他不知从哪里读了我“夜书房”公号的文章《我们有时离钱锺书很远,有时又很近》,竟然有兴趣加了我公号,还礼数周全地以“私信”方式写了封“公信”(公号信):“洪侠先生,谢谢您的大作……”
嘿嘿,大作!
前几天因为读到他在《中华读书报》发表的纪念钱锺书先生的文章,我想起了他的父亲,想起他父亲纪卓如先生十七年前和《文化广场》的一段“文缘”,想起资深媒体人纪卓如先生何等骄傲地和我们讲起钱锺书、杨绛两位先生与他儿子纪红交往的故事,想起当时满桌子编辑记者人人听得眉飞色舞、喜出望外。那一刻我们都觉得钱锺书先生不仅不再遥远,而且离我们很近,就好像身边一个朋友突然登上了珠穆朗玛峰,我们从此就不觉得登顶珠峰有何神秘可言了,甚至觉得自己有朝一日果然征服了世界第一高峰也没什么了不起了。

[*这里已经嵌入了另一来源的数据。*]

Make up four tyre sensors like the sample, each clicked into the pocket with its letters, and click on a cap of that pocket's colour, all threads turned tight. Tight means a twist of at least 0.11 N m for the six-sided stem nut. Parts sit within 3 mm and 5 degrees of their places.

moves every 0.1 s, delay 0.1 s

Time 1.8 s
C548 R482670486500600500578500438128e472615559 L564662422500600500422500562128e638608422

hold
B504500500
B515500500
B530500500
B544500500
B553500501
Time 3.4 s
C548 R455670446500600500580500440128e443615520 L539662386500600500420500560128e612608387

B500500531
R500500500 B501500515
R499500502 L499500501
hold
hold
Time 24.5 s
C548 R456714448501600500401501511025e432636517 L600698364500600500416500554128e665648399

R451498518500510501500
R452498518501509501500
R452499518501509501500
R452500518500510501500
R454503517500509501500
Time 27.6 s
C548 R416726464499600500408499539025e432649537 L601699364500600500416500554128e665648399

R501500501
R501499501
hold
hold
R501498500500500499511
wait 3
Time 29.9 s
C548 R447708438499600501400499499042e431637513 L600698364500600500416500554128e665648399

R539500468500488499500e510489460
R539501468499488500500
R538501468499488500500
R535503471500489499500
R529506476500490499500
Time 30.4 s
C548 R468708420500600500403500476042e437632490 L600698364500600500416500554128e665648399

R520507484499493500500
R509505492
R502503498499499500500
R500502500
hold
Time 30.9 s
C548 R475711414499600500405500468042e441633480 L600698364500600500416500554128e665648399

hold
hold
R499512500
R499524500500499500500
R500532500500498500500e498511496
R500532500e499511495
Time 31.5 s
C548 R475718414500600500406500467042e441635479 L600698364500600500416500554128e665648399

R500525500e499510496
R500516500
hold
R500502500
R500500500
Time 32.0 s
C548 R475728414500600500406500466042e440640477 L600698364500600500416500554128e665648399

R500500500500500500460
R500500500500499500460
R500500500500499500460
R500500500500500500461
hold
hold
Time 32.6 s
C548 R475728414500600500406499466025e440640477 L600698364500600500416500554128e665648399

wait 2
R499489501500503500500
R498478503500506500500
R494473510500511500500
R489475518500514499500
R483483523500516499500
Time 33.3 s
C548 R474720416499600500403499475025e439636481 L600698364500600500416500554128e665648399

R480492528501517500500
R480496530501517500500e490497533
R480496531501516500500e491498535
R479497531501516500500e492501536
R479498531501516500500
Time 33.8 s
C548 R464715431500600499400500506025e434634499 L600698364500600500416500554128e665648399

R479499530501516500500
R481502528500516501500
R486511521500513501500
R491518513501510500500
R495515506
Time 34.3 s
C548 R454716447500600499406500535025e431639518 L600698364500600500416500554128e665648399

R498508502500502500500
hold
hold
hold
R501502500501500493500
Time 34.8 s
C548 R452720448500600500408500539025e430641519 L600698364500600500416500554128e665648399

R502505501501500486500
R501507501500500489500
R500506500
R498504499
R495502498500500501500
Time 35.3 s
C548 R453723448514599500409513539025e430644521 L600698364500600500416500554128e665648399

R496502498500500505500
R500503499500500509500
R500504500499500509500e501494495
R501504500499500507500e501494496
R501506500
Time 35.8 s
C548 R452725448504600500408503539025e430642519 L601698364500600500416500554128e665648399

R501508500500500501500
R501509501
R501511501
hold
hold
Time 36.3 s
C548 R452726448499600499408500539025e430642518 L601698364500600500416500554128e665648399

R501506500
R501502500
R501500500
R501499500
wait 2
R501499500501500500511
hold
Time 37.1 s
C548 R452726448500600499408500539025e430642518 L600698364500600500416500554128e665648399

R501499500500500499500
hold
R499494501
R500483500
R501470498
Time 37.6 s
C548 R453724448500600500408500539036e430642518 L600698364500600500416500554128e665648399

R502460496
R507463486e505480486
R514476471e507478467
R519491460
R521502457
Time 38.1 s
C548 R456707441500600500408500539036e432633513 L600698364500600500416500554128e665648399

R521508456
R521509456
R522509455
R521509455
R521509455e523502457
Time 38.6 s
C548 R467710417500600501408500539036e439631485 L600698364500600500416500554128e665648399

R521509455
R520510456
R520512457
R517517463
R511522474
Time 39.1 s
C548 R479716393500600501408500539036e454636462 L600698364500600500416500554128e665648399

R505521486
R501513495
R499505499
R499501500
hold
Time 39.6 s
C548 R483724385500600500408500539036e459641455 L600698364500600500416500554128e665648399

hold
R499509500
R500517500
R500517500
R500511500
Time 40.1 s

我还想起我在《文化广场》上公开了钱、杨二老给纪红的信件内容后,当过多年湖北人民广播电台副台长的纪卓如先生又找到我,一边摇头一边苦笑着说:“儿子不高兴了,责怪我不该给人传看信函复印件,更不该说些'家人’'知己’之类的过头话,显得好像借名人以自重是的。”我又想起我很多年没有见纪老总了,大约十年前他还打过电话给我,说希望我能给他赠阅一份《晶报》;我马上办理,之后年年照赠不误……。于是我就给自己公号写了一篇《我们有时离钱锺书很远,有时又很近》。我不认识纪红,也没指望他能读到;我倒是希望纪卓如老先生能读到,没准儿他很快就会打过电话来。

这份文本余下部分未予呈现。